4 sample findings · scroll to see all columns
| Status | Result | Issue | URL/Page | Type | Ease | 5s | Traffic | Pain | +/- El | Bug Fix | Est. Impact | Score | PIE | Source | Action Bucket | Problem Category |
|---|---|---|---|---|---|---|---|---|---|---|---|---|---|---|---|---|
Backlog | — | Shipping cost only revealed on the final checkout step — 38% of carts abandon at the shipping step on mobile. | /checkout | Below fold | 7 | — | — | +$14,200 / mo | 4 | 8.4 | Heuristic | Test it | Friction | |||
Backlog | — | Hero headline doesn't name the product category — first-time visitors can't tell what you sell within the first 5 seconds. | / | Above fold | 9 | — | — | +$8,600 / mo | 4 | 8.1 | Buyer Panel | Test it | Comprehension | |||
Backlog | — | Two competing CTAs above the fold ('Start free trial' and 'Book a demo') split the click — primary CTA conversion is half what it should be. | / | Above fold | 8 | — | — | +$5,400 / mo | 3 | 7.6 | Heuristic | Test it | Focus | |||
Backlog | — | No SSL / security indicator near the credit card field on the payment form — Skeptic persona stalls here in 4 of 5 walkthroughs. | /checkout/payment | Above fold | 9 | — | — | +$3,100 / mo | 3 | 7.2 | Buyer Panel | Just do it | Trust |
Companies spend about $92 acquiring customers for every $1 they spend converting them (VWO, CRO statistics 2024). So when budget for conversion rate optimization finally arrives, it lands on top of a stack of tools that already produce more data than anyone has the time to read.
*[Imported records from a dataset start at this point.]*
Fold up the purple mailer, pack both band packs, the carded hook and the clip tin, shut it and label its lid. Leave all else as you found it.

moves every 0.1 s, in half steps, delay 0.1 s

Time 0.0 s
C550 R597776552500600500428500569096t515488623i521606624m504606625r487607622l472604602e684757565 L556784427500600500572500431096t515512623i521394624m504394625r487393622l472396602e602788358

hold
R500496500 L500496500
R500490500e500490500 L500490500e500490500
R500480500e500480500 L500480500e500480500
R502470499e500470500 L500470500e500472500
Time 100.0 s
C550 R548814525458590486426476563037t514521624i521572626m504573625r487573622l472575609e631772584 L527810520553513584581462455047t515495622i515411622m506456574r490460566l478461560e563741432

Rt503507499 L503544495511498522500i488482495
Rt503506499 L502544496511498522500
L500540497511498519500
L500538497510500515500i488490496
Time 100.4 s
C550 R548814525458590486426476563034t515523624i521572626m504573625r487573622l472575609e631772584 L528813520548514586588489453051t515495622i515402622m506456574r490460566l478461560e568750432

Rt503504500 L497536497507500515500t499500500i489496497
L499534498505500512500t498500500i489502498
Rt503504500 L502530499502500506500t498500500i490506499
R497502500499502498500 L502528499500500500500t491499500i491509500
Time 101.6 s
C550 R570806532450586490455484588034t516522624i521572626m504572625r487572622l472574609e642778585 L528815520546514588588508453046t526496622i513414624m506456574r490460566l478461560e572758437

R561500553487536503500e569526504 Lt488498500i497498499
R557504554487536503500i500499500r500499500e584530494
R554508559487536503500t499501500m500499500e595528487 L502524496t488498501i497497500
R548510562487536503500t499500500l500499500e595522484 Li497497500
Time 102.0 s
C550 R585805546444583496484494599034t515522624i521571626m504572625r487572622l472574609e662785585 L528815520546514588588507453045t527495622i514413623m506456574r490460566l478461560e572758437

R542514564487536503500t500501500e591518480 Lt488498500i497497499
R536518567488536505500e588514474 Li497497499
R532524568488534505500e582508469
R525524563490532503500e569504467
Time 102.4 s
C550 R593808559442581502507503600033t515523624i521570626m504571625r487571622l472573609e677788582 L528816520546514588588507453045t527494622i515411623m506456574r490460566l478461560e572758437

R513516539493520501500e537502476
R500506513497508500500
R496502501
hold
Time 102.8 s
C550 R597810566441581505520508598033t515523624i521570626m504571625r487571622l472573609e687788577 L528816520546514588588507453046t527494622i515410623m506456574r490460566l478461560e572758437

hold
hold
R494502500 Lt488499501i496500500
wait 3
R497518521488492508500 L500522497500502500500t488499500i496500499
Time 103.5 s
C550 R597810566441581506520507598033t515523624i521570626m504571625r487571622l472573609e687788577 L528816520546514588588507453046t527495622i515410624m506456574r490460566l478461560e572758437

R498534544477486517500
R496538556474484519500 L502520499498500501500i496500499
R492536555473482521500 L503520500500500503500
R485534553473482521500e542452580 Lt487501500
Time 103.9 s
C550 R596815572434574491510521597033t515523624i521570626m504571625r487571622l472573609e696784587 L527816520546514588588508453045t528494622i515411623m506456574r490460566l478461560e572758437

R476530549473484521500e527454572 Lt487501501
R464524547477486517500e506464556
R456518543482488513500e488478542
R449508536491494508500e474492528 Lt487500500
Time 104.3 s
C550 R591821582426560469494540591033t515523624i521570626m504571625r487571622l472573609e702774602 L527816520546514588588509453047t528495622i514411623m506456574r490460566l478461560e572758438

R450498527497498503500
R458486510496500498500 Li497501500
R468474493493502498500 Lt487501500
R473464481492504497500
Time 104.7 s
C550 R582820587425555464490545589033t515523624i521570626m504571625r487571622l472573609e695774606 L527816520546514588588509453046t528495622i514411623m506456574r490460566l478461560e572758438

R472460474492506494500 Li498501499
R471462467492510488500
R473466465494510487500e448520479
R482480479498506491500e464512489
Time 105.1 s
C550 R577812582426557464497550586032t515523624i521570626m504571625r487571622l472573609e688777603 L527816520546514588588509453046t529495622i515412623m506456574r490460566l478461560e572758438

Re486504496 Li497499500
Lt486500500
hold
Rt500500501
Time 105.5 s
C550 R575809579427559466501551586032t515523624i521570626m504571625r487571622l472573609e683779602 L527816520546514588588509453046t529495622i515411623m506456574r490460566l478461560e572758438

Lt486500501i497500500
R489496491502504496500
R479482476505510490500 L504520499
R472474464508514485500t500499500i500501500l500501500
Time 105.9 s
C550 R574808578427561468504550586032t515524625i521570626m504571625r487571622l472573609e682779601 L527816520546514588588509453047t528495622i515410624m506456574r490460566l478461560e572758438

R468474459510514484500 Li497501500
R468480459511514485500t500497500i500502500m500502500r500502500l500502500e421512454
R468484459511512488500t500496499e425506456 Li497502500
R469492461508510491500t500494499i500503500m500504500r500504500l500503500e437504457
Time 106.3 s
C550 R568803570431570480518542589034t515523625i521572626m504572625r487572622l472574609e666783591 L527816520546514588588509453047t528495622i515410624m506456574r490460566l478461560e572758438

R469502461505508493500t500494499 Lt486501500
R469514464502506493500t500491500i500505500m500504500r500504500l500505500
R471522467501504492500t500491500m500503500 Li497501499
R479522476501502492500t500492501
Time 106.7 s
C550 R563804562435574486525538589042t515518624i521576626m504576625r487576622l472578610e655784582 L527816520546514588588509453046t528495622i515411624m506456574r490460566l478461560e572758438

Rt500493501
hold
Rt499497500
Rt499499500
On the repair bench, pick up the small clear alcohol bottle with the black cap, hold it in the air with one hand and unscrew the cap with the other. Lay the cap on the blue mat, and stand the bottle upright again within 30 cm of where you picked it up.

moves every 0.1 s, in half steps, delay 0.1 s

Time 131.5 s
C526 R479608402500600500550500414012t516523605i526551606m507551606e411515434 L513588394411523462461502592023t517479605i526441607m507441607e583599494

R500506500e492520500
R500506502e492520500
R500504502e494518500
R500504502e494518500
You probably have GA4. You probably have a heatmap tool. You're running A/B tests. None of them are telling you why people aren't converting, and the tests you do run come back inconclusive (only about 1 in 8 produces a real winner — Conversion Sciences).
Three voices from a recent r/CRO thread of growth leads asking the same question:
"We use Hotjar for heatmaps and session recordings, but most of the time you're just watching people bounce and still don't know why. You can watch 100 sessions and still be guessing."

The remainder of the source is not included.